Multi-Touch Attribution

Introduction

This document serves as an introduction to the estimation of channel attribution via Markov models. This is achieved by mapping out the customer journey, and each step in that journey, that leads to a conversion. After creating the paths, relationships are examined between them to estimate the unique contribution each step has in the conversion path.

An Example

The Data

The data leveraged for the Markov model is customer event data. The event data is tracked by examining clicks or views on paid media to capture an interaction (or touchpoint) with that respective media channel and/or tactic. An example of what event data looks like is below:

customer_id channel tactic event_type event_step
1 Display Retargeting View 1
1 Social Retention Click 2
1 Display Retargeting View 3
1 Search Retention Click 4
1 Online Purchase 5

Customer Paths

The event data is then transformed into a customer path. The path for the above example is shown below:

Path Conversion
(Start) -> Display -> Social -> Display -> Search -> (Conversion) 1

This would be one of many customer paths to conversion. An example of the path data is shown below:

Path Conversions
(Start) -> Display -> Social -> Display -> Social -> Search -> Display -> (Conversion) 1
(Start) -> Display -> Social -> Display -> Search -> (Conversion) 1
(Start) -> Display -> Search -> (Conversion) 1
—– —-

For each possible step in the path, we can count the number of times that step was taken. An example is below:

Step Count
(Start) -> Display 3
(Start) -> Search 0
(Start) -> Social 0
Display -> Social 3
Display -> Search 0
Display -> (Conversion) 1
Social -> Display 2
Social -> Search 1
Social -> (Conversion) 0
Search -> Display 1
Search -> Social 0
Search -> (Conversion) 2
——- —–
Total 13

Transition Probabilities

From the table we can calculate the transition probabilities between the steps:

Step Count Probability
(Start) -> Display 3 3/3
(Start) -> Search 0 0/3
(Start) -> Social 0 0/3
—— —- —-
Display -> Social 3 3/4
Display -> Search 0 0/4
Display -> (Conversion) 1 1/4
—— —- —-
Social -> Display 2 2/3
Social -> Search 1 1/3
Social -> (Conversion) 0 0/3
—— —- —-
Search -> Display 1 1/3
Search -> Social 0 0/3
Search -> (Conversion) 2 2/3

The transition probabilities can be represented graphically, as shown below:

Transition Probabilities

Estimating Attribution

Now that the transition probabilities have been calculated, we need a method to determine the unique impact by each channel. A method to estimate the impact by a channel, is to examine the effects that would occur if that channel were removed. A graphical example is shown below, where the Display channel now becomes NULL.

Display Impact

In this new graph, any arrow that goes into the NULL state, does not move any further. And all arrows coming out of the NULL state are removed. We can see that removing the Display channel, would mean that no customer could get from the START step, to the CONVERSION step. The graph simplifies to the graphic below:

Display Refine

We can see in the graph above, that there is no way to get to the CONVERSION step if Display is removed. So our conversion rate changes from 100% to 0%. This change in conversion rate is how the weighted attribution for a channel is estimated. So in this example, display would receive 100% of it’s original weighting (or 1), since when the channel is removed, we see a 100% change in the conversion rate path.

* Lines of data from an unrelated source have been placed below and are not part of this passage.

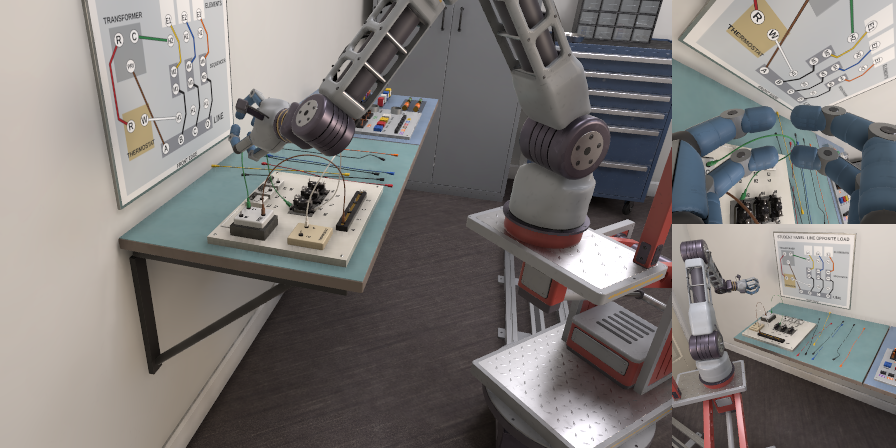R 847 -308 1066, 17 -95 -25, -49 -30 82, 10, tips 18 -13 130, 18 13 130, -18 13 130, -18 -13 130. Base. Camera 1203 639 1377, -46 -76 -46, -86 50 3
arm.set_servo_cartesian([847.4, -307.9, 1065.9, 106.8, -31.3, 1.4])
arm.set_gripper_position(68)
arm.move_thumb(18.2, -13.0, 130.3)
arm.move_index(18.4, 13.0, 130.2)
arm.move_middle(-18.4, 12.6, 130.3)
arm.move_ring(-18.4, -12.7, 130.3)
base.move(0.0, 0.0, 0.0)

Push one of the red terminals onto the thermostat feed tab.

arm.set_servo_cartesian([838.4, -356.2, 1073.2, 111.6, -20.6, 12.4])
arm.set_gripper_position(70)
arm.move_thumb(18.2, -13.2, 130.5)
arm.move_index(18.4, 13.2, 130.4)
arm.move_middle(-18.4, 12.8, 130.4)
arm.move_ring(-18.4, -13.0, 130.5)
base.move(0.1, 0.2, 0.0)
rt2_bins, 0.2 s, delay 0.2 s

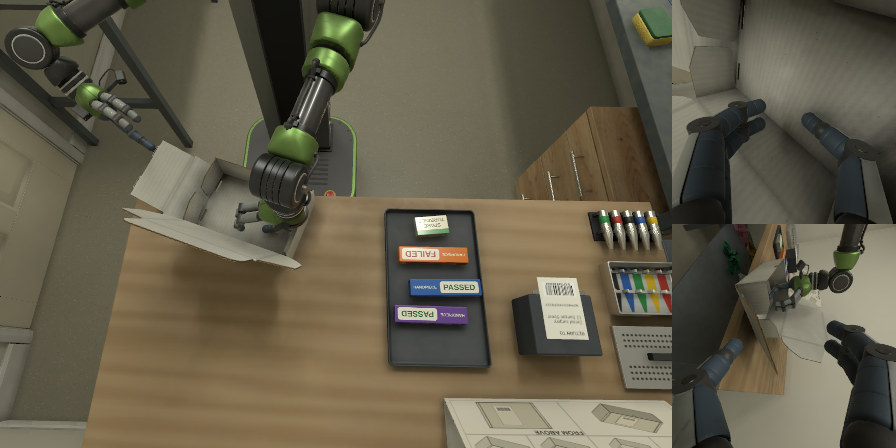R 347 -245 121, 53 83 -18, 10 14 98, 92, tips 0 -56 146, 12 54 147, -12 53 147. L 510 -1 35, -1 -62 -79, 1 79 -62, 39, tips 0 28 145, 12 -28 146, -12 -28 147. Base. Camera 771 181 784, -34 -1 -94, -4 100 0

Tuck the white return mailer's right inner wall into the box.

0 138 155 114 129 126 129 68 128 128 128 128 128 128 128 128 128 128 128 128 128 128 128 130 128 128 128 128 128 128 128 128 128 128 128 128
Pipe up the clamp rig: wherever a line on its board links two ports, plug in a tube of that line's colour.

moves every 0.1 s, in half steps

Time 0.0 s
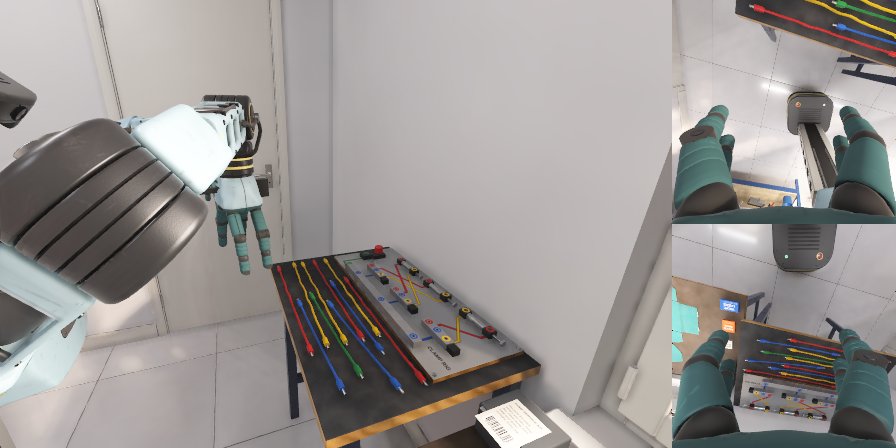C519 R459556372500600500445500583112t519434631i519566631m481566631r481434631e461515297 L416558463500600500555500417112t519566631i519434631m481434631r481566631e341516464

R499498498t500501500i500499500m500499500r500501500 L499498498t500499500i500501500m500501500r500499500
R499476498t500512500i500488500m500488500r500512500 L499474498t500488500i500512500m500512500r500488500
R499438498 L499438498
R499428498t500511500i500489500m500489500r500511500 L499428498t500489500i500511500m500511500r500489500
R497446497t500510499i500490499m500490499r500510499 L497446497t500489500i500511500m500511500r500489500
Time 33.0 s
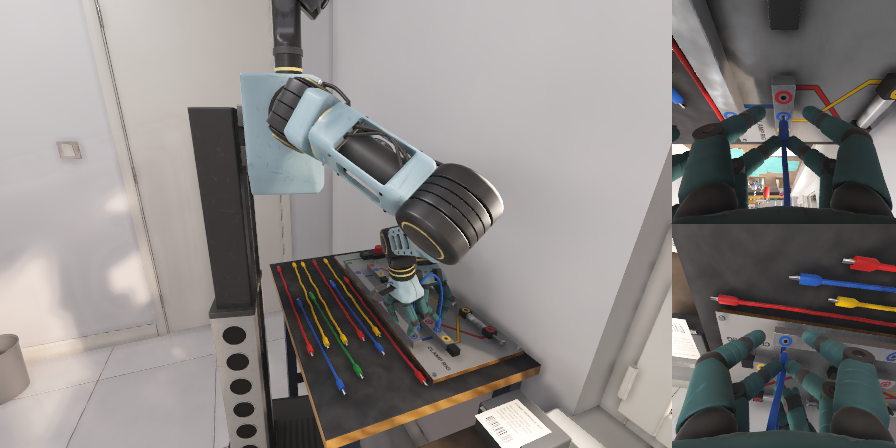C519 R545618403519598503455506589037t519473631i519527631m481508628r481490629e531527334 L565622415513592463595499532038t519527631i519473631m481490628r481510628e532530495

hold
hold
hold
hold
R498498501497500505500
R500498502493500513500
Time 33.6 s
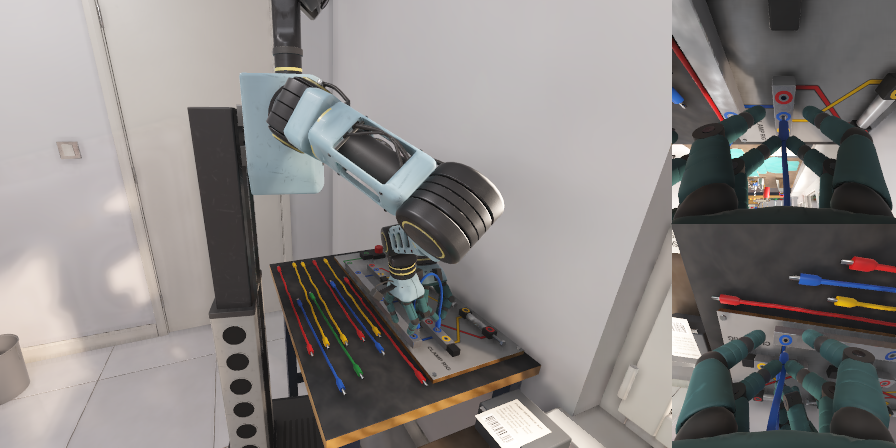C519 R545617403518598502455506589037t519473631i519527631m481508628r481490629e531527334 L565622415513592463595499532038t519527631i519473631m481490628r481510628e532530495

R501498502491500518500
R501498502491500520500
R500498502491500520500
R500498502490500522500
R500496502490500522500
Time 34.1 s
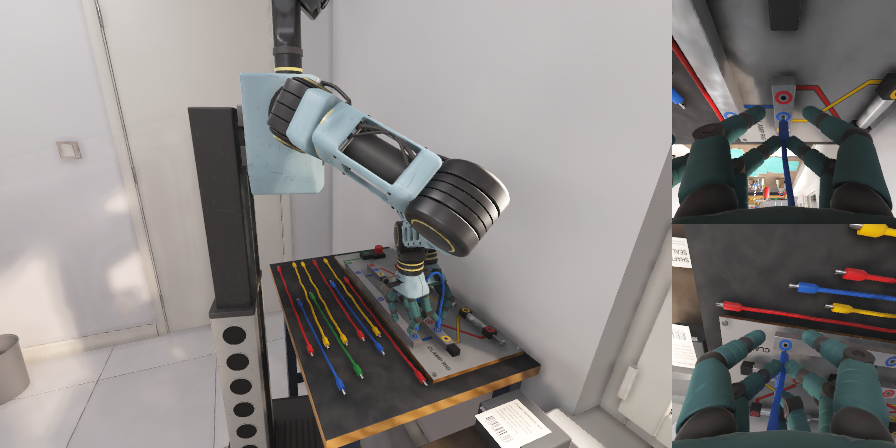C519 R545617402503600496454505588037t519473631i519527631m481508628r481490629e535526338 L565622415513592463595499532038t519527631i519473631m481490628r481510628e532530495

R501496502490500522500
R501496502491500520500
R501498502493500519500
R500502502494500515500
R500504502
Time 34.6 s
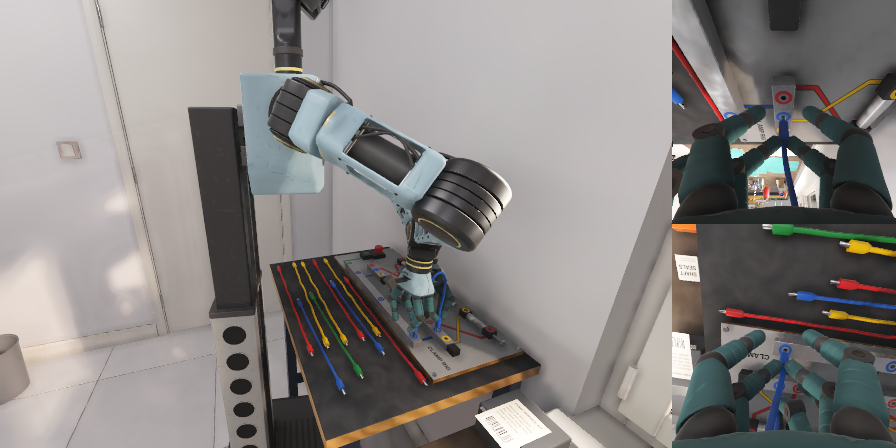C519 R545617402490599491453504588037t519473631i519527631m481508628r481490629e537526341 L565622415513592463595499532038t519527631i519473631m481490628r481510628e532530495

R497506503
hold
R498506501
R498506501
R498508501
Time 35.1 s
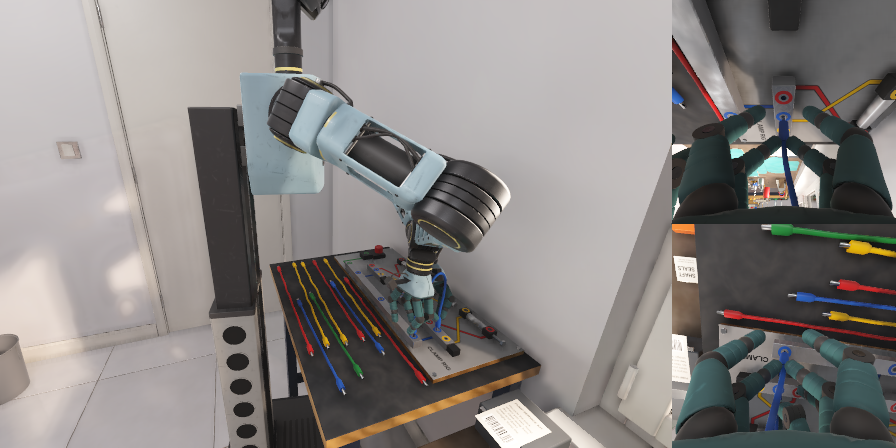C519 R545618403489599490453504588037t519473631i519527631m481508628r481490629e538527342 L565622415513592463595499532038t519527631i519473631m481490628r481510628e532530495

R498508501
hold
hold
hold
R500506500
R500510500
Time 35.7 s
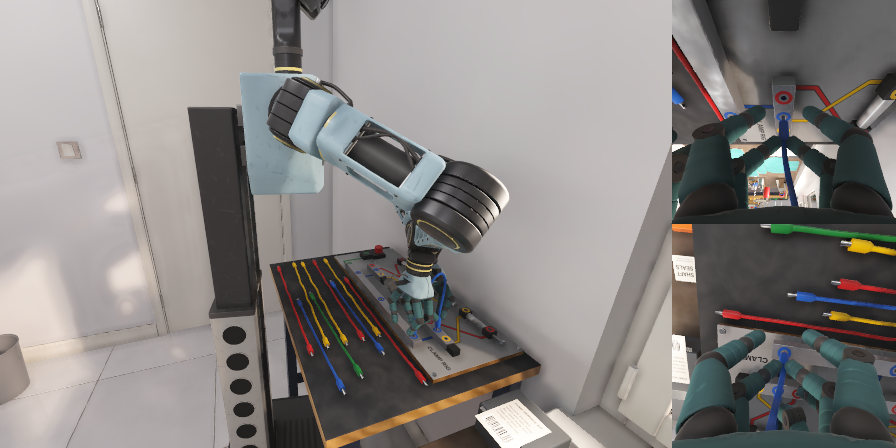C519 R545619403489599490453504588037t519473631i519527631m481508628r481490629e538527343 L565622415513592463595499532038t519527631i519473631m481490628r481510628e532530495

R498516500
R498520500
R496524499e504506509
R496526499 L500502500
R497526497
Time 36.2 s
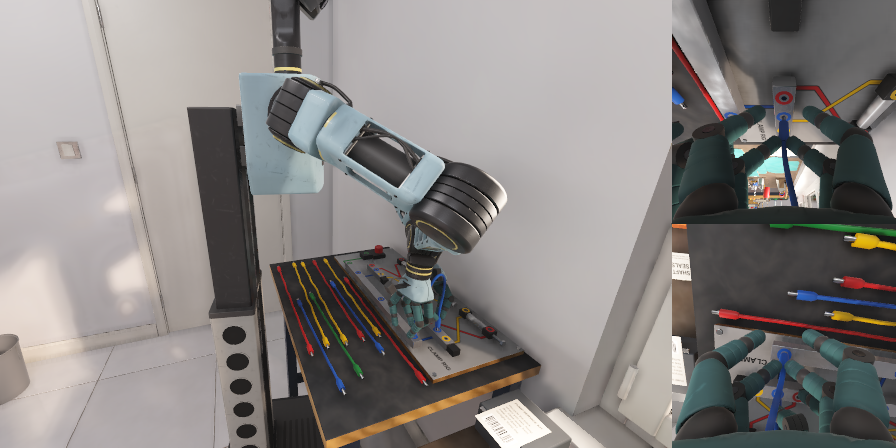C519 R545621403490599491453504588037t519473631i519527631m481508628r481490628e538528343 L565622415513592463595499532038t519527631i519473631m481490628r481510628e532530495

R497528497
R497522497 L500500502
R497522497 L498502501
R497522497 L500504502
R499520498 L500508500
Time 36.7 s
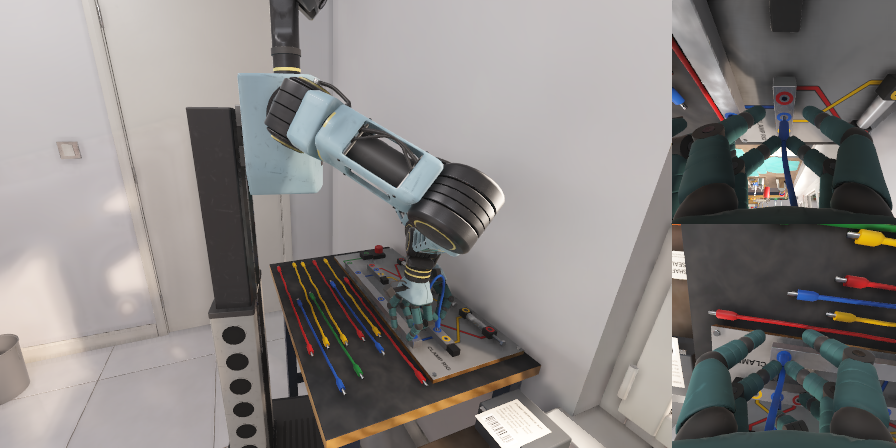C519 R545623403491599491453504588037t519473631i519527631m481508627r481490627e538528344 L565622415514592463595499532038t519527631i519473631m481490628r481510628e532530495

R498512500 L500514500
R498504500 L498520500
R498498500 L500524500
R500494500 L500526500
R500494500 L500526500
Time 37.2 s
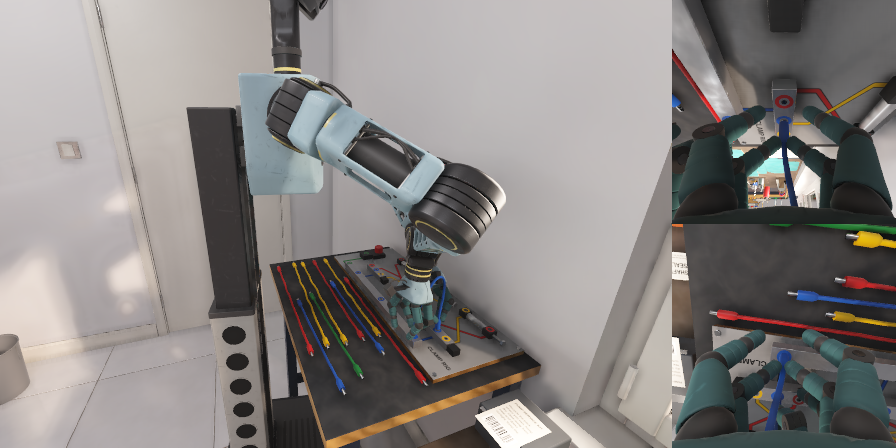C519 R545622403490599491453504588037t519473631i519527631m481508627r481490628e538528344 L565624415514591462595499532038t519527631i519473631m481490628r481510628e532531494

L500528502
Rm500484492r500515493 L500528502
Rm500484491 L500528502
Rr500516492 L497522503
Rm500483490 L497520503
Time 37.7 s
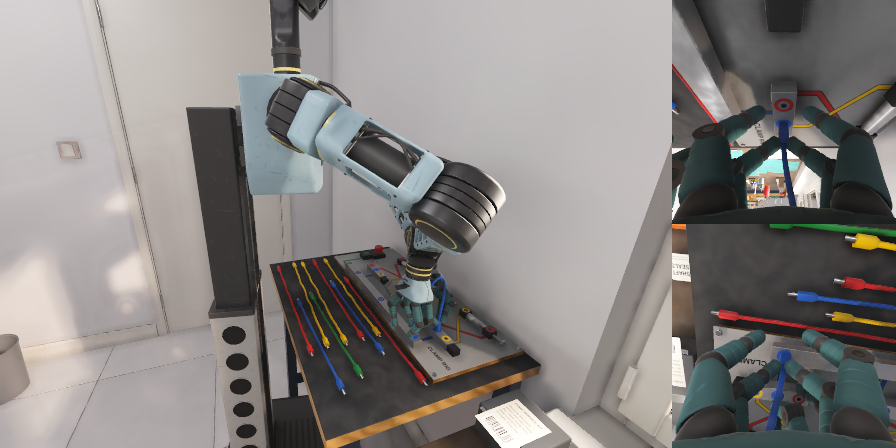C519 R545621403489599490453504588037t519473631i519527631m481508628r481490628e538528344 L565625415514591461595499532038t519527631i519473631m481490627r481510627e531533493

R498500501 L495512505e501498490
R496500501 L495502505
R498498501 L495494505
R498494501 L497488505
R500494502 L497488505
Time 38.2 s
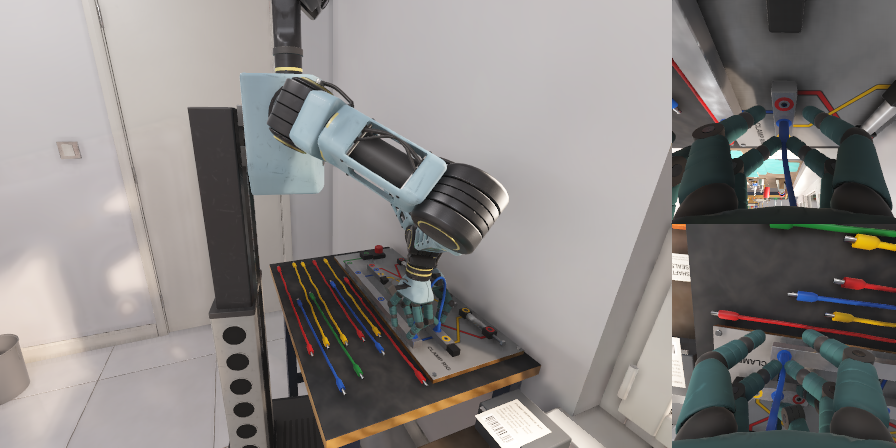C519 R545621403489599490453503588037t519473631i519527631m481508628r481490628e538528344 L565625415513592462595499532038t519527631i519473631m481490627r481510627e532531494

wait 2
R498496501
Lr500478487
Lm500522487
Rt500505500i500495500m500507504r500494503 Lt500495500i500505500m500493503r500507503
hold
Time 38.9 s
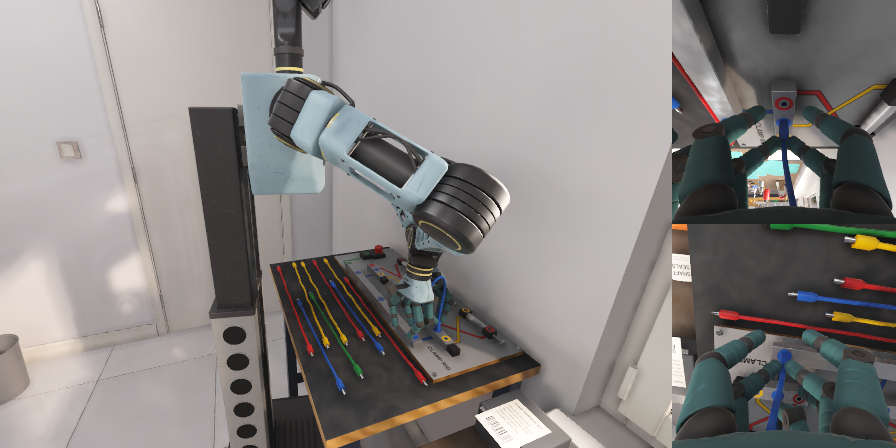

Another example can be seen with Search. First we place the step in a NULL state:

Search Impact

From there, we can simplify the graph and re-calculate the transition probabilities:

Search Refine

We now see a new calculated 25% conversion rate, when using the revised path. The change in the conversion rate is 75%. So when the search channel is estimated, the impact of that channel is weighted at 75% (or .75).

Differences in Estimation

The Markov model approach differs from other common methods of attribution, such as:

  1. First touch, where the first step in the conversion path assumes the total attribution weight
  2. Last touch, where the last step in the conversion path assumes the total attribution weight
  3. Linear Touch, where all steps in the conversion path are assigned equal weight
  4. Time Decay, where each step receives a smaller weight the further the step is away from the conversion event.

We leverage the Markov model, as it is an empirically driven method, that is free of the assumptions that the alternative methods above place. For example, a last touch attribution places a large assumption that the last touch-point on the customer path receives all of the importance in the conversion. In contrast, the Markov model estimates the importance in a data driven method where the importance is determined by the probabilities calculated for each step in the conversion path. This also captures the multi-interaction component (multiple channels and/or tactics) of the customer journey, while the last touch attribution captures only one, regardless of the length of the customer journey.

The Markov model is fit within different points of sale (In-Store, Online) and Segments (New, Reactivated, Retained) to provide a unique look at how the customer journeys may vary. The result is an in-depth analysis that allows visibility into the defining charactestics that influence the customer along their conversion journey.